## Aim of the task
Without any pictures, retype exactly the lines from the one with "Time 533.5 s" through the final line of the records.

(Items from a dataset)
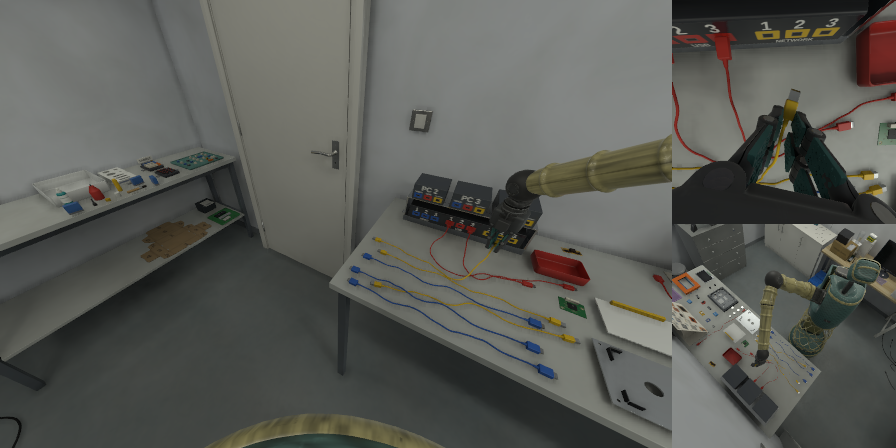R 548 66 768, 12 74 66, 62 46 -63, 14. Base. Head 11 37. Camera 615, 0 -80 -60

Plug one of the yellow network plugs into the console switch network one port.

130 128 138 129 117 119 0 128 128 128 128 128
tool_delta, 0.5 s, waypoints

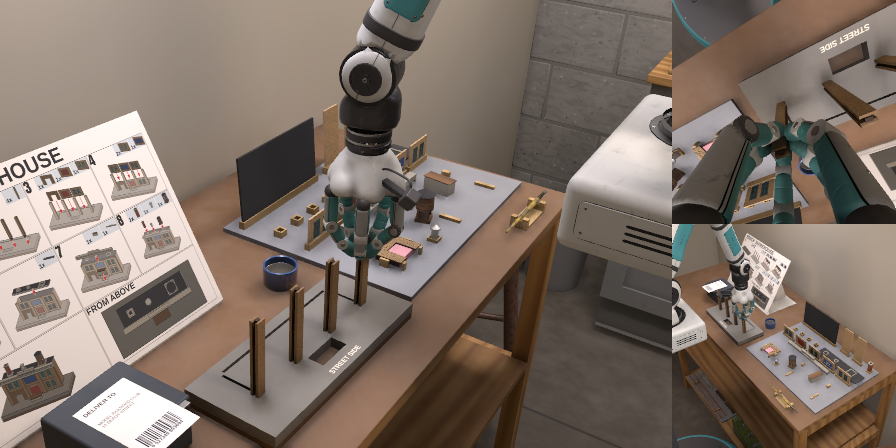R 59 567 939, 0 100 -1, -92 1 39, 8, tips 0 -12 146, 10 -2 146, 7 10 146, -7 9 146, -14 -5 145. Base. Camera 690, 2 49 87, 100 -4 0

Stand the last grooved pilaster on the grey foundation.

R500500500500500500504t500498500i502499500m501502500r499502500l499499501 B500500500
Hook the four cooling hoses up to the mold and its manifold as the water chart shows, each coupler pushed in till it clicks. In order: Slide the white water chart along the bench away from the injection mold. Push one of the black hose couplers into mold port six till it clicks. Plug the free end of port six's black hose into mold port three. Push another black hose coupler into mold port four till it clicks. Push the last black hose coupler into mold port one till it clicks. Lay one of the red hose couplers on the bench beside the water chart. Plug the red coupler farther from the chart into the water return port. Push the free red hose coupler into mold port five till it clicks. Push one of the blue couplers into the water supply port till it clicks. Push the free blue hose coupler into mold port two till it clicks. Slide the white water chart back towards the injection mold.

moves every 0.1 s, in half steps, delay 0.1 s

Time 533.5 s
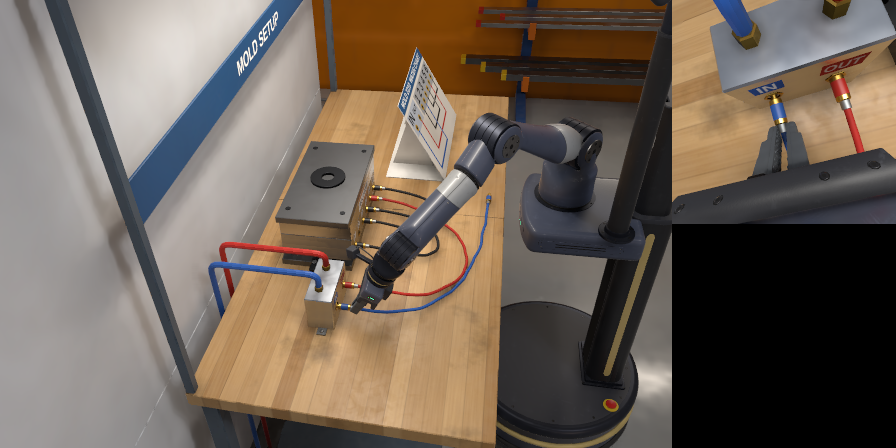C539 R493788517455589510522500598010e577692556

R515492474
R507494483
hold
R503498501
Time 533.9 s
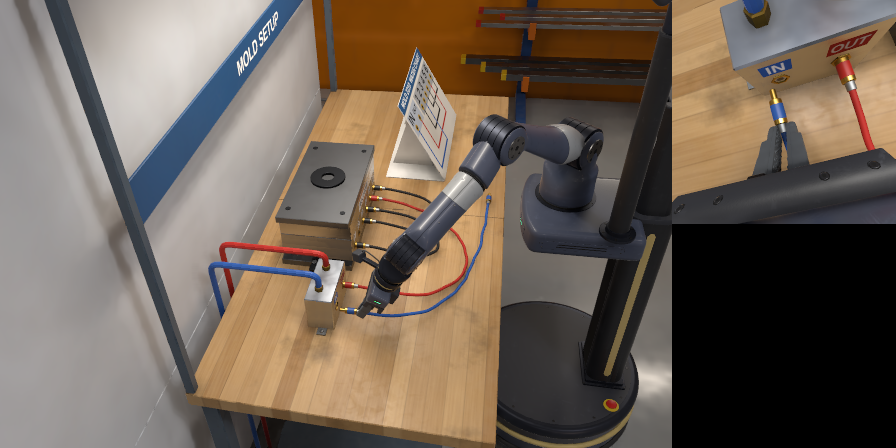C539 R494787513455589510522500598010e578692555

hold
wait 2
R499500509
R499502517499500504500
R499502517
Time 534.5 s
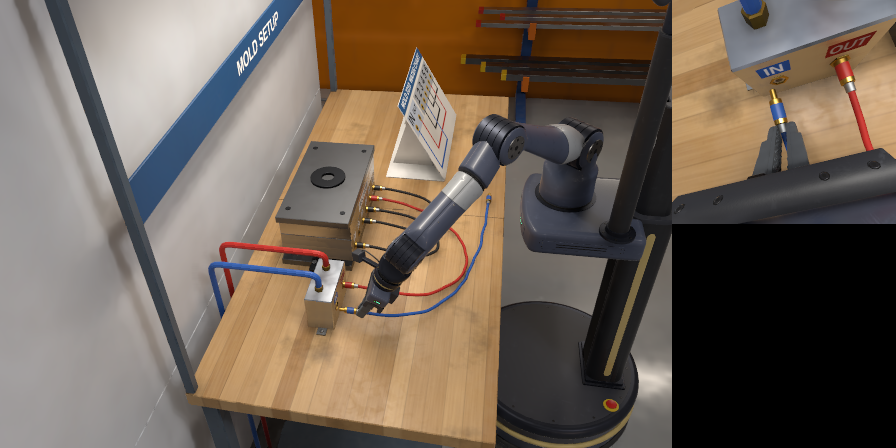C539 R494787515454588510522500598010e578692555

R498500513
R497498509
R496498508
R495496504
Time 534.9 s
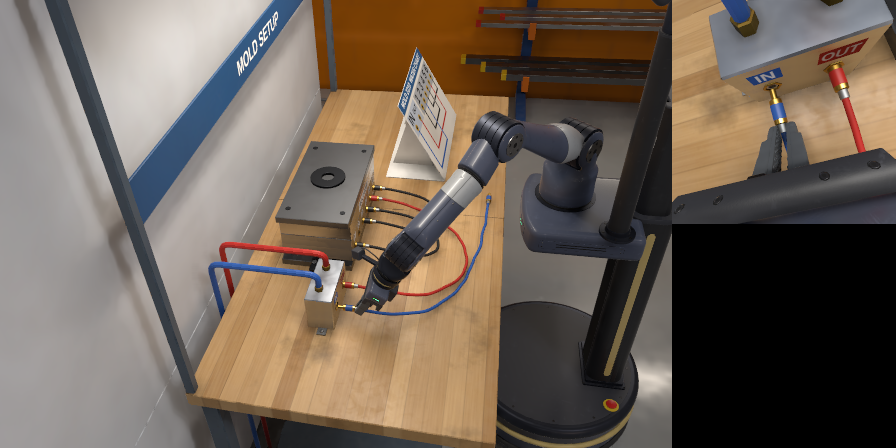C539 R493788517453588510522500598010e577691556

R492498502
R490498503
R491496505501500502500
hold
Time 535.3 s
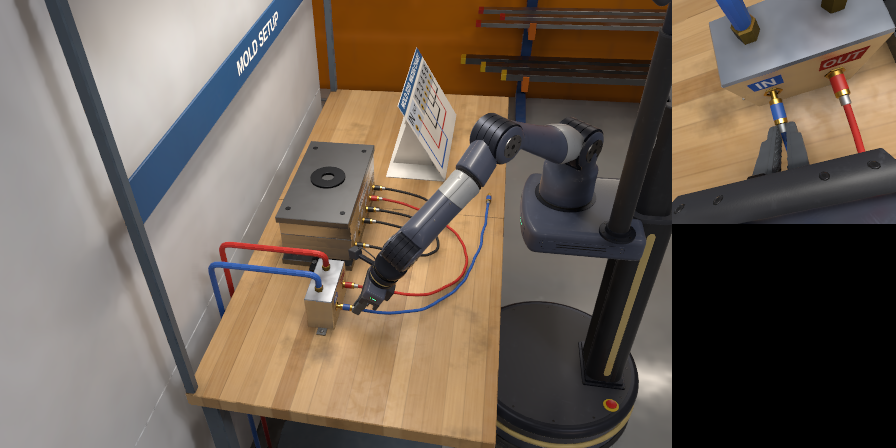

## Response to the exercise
Time 533.5 s
C539 R493788517455589510522500598010e577692556

R515492474
R507494483
hold
R503498501
Time 533.9 s
C539 R494787513455589510522500598010e578692555

hold
wait 2
R499500509
R499502517499500504500
R499502517
Time 534.5 s
C539 R494787515454588510522500598010e578692555

R498500513
R497498509
R496498508
R495496504
Time 534.9 s
C539 R493788517453588510522500598010e577691556

R492498502
R490498503
R491496505501500502500
hold
Time 535.3 s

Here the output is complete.